Thursday, 22 June 2017

Why Interstellar Travel Will Be Possible Sooner Than You Think

The term “moonshot” is sometimes invoked to denote a project so outrageously ambitious that it can only be described by comparing it to the Apollo 11 mission to land the first human on the Moon. The Breakthrough Starshot Initiative transcends the moonshot descriptor because its purpose goes far beyond the Moon. The aptly-named project seeks to travel to the nearest stars.

The brainchild of Russian-born tech entrepreneur billionaire Yuri Milner, Breakthrough Starshot was announced in April 2016 at a press conference joined by renowned physicists including Stephen Hawking and Freeman Dyson. While still early, the current vision is that thousands of wafer-sized chips attached to large, silver lightsails will be placed into Earth orbit and accelerated by the pressure of an intense Earth-based laser hitting the lightsail.

After just two minutes of being driven by the laser, the spacecraft will be traveling at one-fifth the speed of light—a thousand times faster than any macroscopic object has ever achieved.

Each craft will coast for 20 years and collect scientific data about interstellar space. Upon reaching the planets near the Alpha Centauri star system, an the onboard digital camera will take high-resolution pictures and send these back to Earth, providing the first glimpse of our closest planetary neighbors. In addition to scientific knowledge, we may learn whether these planets are suitable for human colonization.



While this endeavor may sound like science fiction, there are no known scientific obstacles to implementing it. This doesn’t mean it will happen tomorrow: for Starshot to be successful, a number of advances in technologiesare necessary. The organizers and advising scientists are relying upon the exponential rate of advancement to make Starshot happen within 20 years.

Here are 11 key Starshot technologies and how they are expected to advance exponentially over the next two decades.

1. Exoplanet Detection
An exoplanet is a planet outside our Solar System. While the first scientific detection of an exoplanet was only in 1988, as of 01 May 2017 there have been 3,608 confirmed detections of exoplanets in 2,702 planetary systems. While some resemble those in our Solar System, many have fascinating and bizarre features, such as rings 200 times wider than Saturn’s.

2. The reason for this deluge of discoveries? A vast improvement in telescope technology.
Just 100 years ago the world’s largest telescope was the Hooker Telescope at 2.54 meters.

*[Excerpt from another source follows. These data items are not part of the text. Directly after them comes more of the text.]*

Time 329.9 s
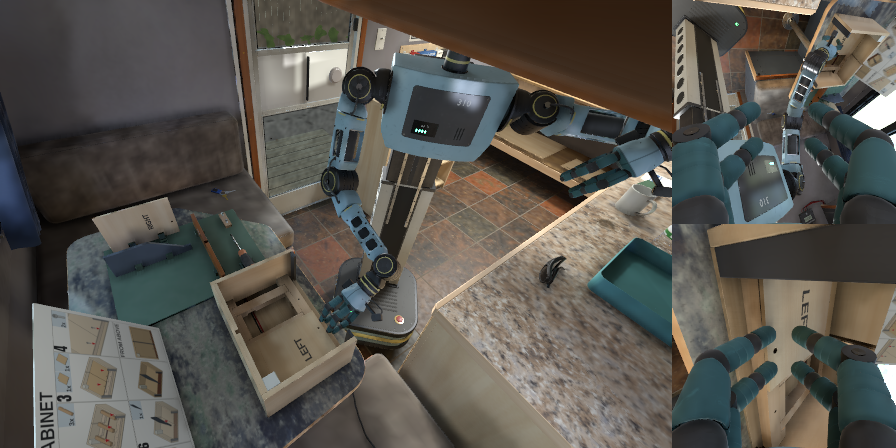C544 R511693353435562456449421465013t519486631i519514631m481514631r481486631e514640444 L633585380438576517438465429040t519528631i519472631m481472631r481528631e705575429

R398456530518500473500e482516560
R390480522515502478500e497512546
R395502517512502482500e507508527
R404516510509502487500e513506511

Today, the European Southern Observatory's Very Large Telescope consists of four large 8.2-meter diameter telescopes and is now the most productive ground-based facility in astronomy, with an average of over one peer-reviewed, published scientific paper per day.

3. Launch Cost
The Starshot mothership will be launched aboard a rocket and release a thousand starships. The cost of transporting a payload using one-time-only rockets is immense, but private launch providers such as SpaceX and Blue Origin have recently demonstrated success in reusable rockets which are expected to substantially reduce the price. SpaceX has already reduced costs to around $60 million per Falcon 9 launch, and as the private space industry expands and reusable rockets become more common, this price is expected to drop even further.

4. The Starchip
Each 15-millimeter-wide Starchip must contain a vast array of sophisticated electronic devices, such as a navigation system, camera, communication laser, radioisotope battery, camera multiplexer, and camera interface. The expectation we’ll be able to compress an entire spaceship onto a small wafer is due to exponentially decreasing sensor and chip sizes.

For Starshot to succeed, we will need the chip’s mass to be about 0.22 grams by 2030, but if the rate of improvement continues, projections suggest this is entirely possible.

5. The Lightsail
The sail must be made of a material which is highly reflective (to gain maximum momentum from the laser), minimally absorbing (so that it is not incinerated from the heat), and also very light weight (allowing quick acceleration). These three criteria are extremely constrictive and there is at present no satisfactory material.

6. Energy Storage

While the Starchip will use a tiny nuclear-powered radioisotope battery for its 24-year-plus journey, we will still need conventional chemical batteries for the lasers. The lasers will need to employ tremendous energy in a short span of time, meaning that the power must be stored in nearby batteries.

7. Lasers
Thousands of high-powered lasers will be used to push the lightsail to extraordinary speeds.

8. Speed
Achieving 20% speed of light for Starshot would represent a 1000x speed increase for any human-built object.

9. Memory Storage

Fundamental to computing is the ability to store information. Starshot depends on the continued decreasing cost and size of digital memory to include sufficient storage for its programs and the images taken of Alpha Centauri star system and its planets.

10. Telecommunication
Once the images are taken the Starchip will send the images back to Earth for processing.

The bandwidth and speed required for Starshot to send digital images over 4 light years—or 20 trillion miles—will require taking advantage in the latest telecommunications technology.One promising technology is Li-Fi, a wireless approach which is 100 times faster than WIFI. 

11. Computation

The final step in the Starshot project is to analyze the data returning from the spacecraft. To do so we must take advantage of the exponential increase in computing power, benefiting from the  trillion-fold increase in computing over the 60 years.